SethGodinPictogramA more recent July 2019 Seth Godin post, “Pivoting the education matrix,” reaffirms his  well-known ‘meta-model” and reform agenda. Schools and classes, Godin continues to insist, “do not teach what they say they teach” and still focus on inculcating “obedience through comportment and regurgitation.” That would seem to imply that most student-centred methodologies featured in PD sessions and model constructivist practices posted on Edutopia are either just for show or figments of the imagination.

His proposed menu of skills is rather odd, like a grab-bag of ill-defined options. Most surprising of all, Godin utterly fails to draw a distinction between the proposed curricular skills (cooperation, problem-solving, mindfulness, creativity and analysis) and the implicit or hidden curriculum (management and obedience). Buried in the curious mix is one nuanced, evidence-based idea: “teaching domain knowledge in conjunction with the skill, not the other way around.” 
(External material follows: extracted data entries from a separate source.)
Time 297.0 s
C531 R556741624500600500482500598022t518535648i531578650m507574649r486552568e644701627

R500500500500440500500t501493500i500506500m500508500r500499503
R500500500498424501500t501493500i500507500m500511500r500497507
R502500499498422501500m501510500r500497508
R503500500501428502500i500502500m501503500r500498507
TED Talkers like Seth Godin are quickly becoming passe and facing increasing challenges from educators far better versed in school settings, evidence-based research, and what actually works in the classroom. His view of the contemporary school system, in my view, is a rather crude caricature and his reform proposals come off as amazingly facile. His regular Blog posts likely do provide fodder for career-building administrators and needed sustenance to those pursuing the latest educational fads.

What explains the success of Seth Godin and Seth’s Blog in the educational space? Does his simple caricature of the school system appeal to those looking for a neat, clean and uncomplicated picture? Where exactly do teachers as professionals with disciplinary knowledge fit in Seth’s ideal school? Where’s the research in cognitive science to support any of his claims about the process of student learning?